The Landscape of Big Data: Cloud Computing

Living in the mountains near Taipei, Taiwan, flat-bottomed and puffy cumulus clouds sometimes visited our lawn. Hanging and floating there,  they had no edges or ends. Today's cloud architectures offer their terrabytes and elasticity, enabling bigger data accumulations. Like their vaporous cousins, today's clouds share amorphous edges but vary in their physical characteristics. Let's look at some of the technical and financial realities that tether today's data clouds to the ground.

Types of Clouds

One of the chief benefits of clouds is that they provide access to resources that would be expensive and difficult to operate in-house. Here's a short list of the three cloud types.

  1. Storage and computing environments (Amazon's Simple Storage Service (S3); Google Compute Engine; Windows Azure; and Rackspace, etc),
  2. Hosted Services (Amazon Relational Database (RDS), Google Big Query, etc.), and
  3. Vertical Applications (Salesforce, Splunk, Tableau, etc.)

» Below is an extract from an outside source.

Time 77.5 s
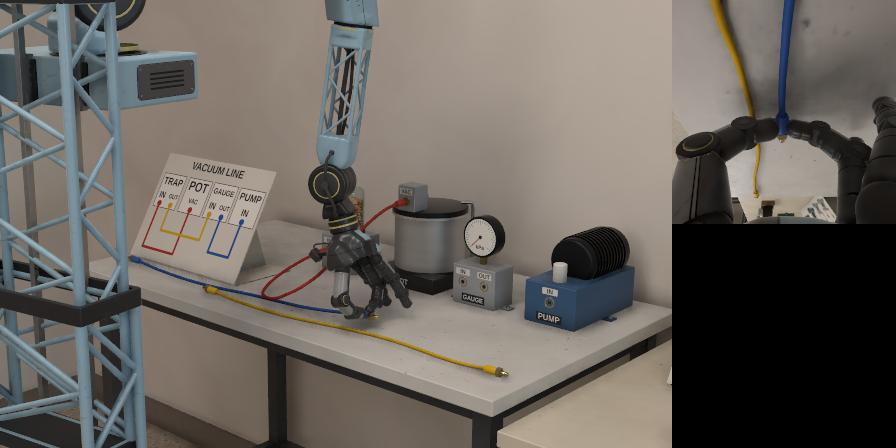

In all of the above cloud types, it is possible to imagine some of the potential optimizations that a cloud environment can provide. First, they make it easy to access reliable distributed storage across multiple sites. If you were doing this in-house, you would have to be concerned with synchronization across sites -- not a trivial matter based on the size of the data being synchronized and the mission criticality of accessing the most up-to-date versions of the data. Second, cloud storage is cost effective and efficient, and offers an elastic environment that expands when needed, allowing you to pay for what you use vs. buying more physical storage in your own facility.

Cloud drawbacks include security and privacy concerns, the time and expense of importing or exporting data from a cloud environment and the dreaded "Lock-in" which makes it difficult for you to readily transfer the digital assets to another environment or integrate with another environment.

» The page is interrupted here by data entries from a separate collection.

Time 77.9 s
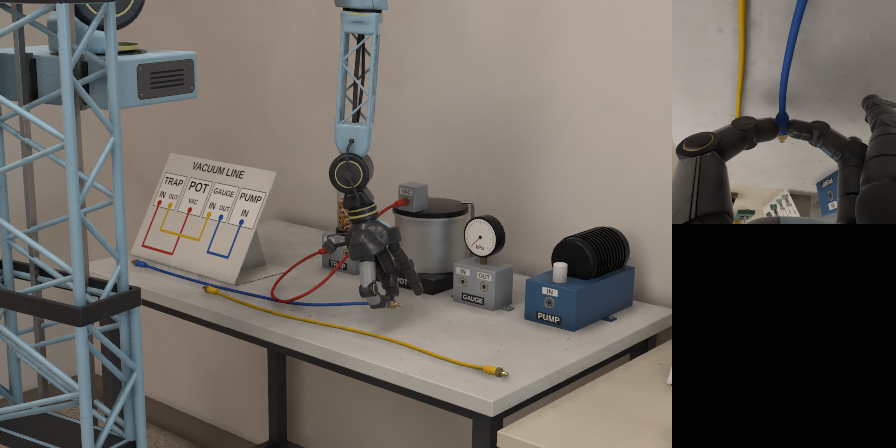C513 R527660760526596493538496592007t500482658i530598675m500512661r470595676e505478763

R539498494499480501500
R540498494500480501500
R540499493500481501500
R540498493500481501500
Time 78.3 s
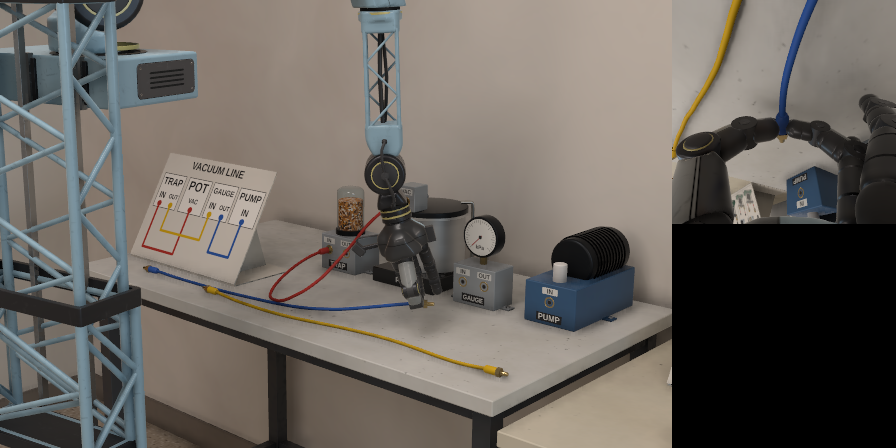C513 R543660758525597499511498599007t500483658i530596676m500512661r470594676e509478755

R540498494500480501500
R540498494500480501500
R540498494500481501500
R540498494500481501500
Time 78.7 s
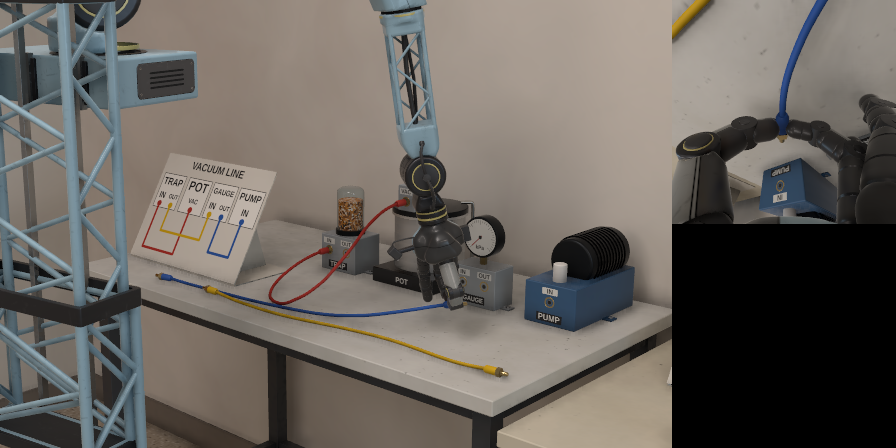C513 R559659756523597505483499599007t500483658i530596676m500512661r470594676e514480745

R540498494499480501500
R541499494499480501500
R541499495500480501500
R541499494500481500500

In spite of the dreaded lock-in, large cloud providers deliver financial, technical, and optimization advantages due to the scale of their operations. Not only can they buy in volume and at a lower cost, but they can make use of the available resources in non-peak times for internal workloads. Parallel workloads dramatically increase speed of computation. For example, they can distribute the workload to 100 servers vs. having one server crank away for 100 hours.

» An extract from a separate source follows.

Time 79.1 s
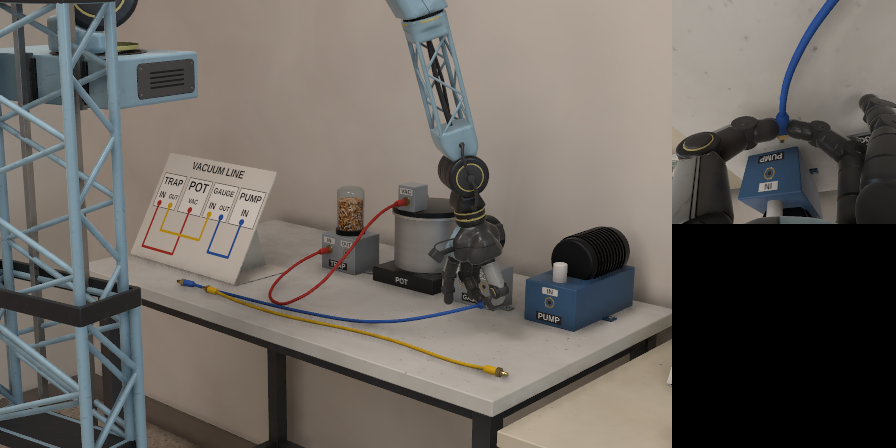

The NIST Definition of the aaS's

Yes, if you really want to geek out, click the header above to visit the National Institutes of Standards and Technology (NIST) Definition of Cloud Computing, where you can read about the differences between  Infrastructure, Software, and Platform "as a Service" as well as get a great reference resource to all of the different elements that make up cloud computing.

With all of the aaS offerings, you avoid buying a room of servers. A quick and dirty way to think of each offering is:
Infrastructure: You have control of the operating systems, storage, and deployed applications.
Software: You have access to software applications, and the files created using the software.
Platform: You deploy onto the cloud applications created using programming languages and tools from the provider. You control the configration of the applications but no hardware.

There are two other aspects of cloud offerings that may impact your selection. First, you will want to choose between a public or a private cloud. Public clouds are shared by multiple tenants, and some of the well known public cloud offerings include Google Compute Engine, Amazon, and Window's Azure. Private clouds allocate a set of dedicated resources for one organization and can be hosted both on and off your own premises. RackSpace allows both options.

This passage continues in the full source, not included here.